Configuring Networking, Logging & Monitoring in Qdrant Hybrid Cloud
Configure network policies
For security reasons, each database cluster is secured with network policies. By default, database pods only allow egress traffic between each and allow ingress traffic to ports 6333 (rest) and 6334 (grpc) from within the Kubernetes cluster.

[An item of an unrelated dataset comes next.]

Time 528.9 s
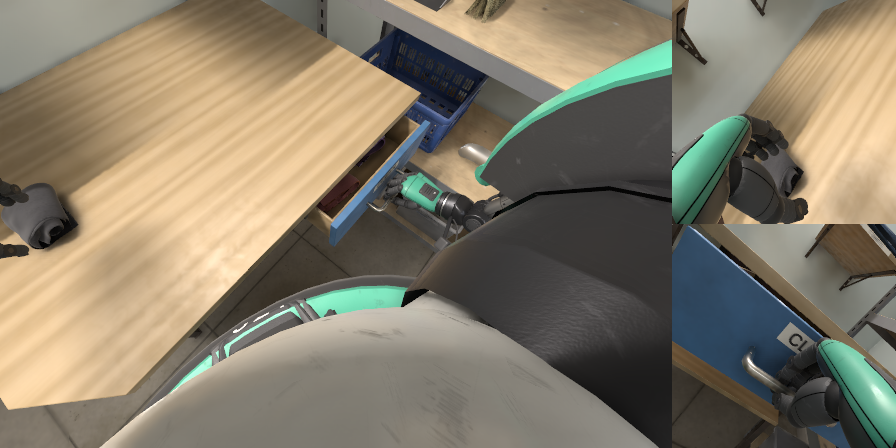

You can modify the default network policies in the Hybrid Cloud environment configuration:
qdrant:
networkPolicies:
ingress:
- from:
- ipBlock:
cidr: 192.168.0.0/22
- podSelector:
matchLabels:
app: client-app
namespaceSelector:
matchLabels:
kubernetes.io/metadata.name: client-namespace
- podSelector:
matchLabels:
app: traefik
namespaceSelector:
matchLabels:
kubernetes.io/metadata.name: kube-system
ports:
- port: 6333
protocol: TCP
- port: 6334
protocol: TCP
Logging
You can access the logs with kubectl or the Kubernetes log management tool of your choice. For example:
kubectl -n qdrant-namespace logs -l app=qdrant,cluster-id=9a9f48c7-bb90-4fb2-816f-418a46a74b24
Configuring log levels: You can configure log levels for the databases individually in the configuration section of the Qdrant Cluster detail page. The log level for the Qdrant Cloud Agent and Operator can be set in the Hybrid Cloud Environment configuration.

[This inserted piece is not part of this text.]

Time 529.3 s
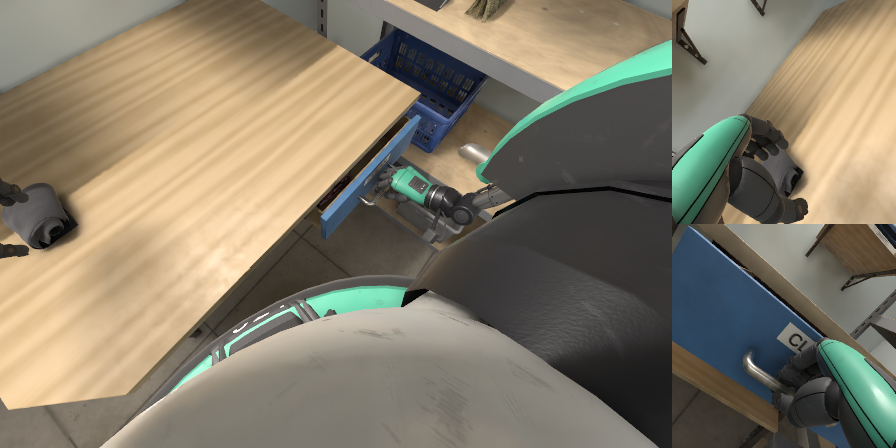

Integrating with a log management system
You can integrate the logs into any log management system that supports Kubernetes. There are no Qdrant specific configurations necessary. Just configure the agents of your system to collect the logs from all Pods in the Qdrant namespace.
Monitoring
The Qdrant Cloud console gives you access to basic metrics about CPU, memory and disk usage of your Qdrant clusters.

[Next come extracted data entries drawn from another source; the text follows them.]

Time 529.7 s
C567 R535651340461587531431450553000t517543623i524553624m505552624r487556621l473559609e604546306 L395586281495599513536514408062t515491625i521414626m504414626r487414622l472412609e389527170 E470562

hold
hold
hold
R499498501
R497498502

If you want to integrate the Qdrant metrics into your own monitoring system, you can instruct it to scrape the following endpoints that provide metrics in a Prometheus/OpenTelemetry compatible format:
/metrics
on port 6333 of every Qdrant database Pod, this provides metrics about each the database and its internals itself/metrics
on port 9290 of the Qdrant Operator Pod, this provides metrics about the Operator, as well as the status of Qdrant Clusters and Snapshots/metrics
on port 9090 of the Qdrant Cloud Agent Pod, this provides metrics about the Agent and its connection to the Qdrant Cloud control plane/metrics
on port 8080 of the kube-state-metrics Pod, this provides metrics about the state of Kubernetes resources like Pods and PersistentVolumes within the Qdrant Hybrid Cloud namespace (useful, if you are not running kube-state-metrics cluster-wide anyway)
Grafana dashboard
If you scrape the above metrics into your own monitoring system, and your are using Grafana, you can use our Grafana dashboard to visualize these metrics.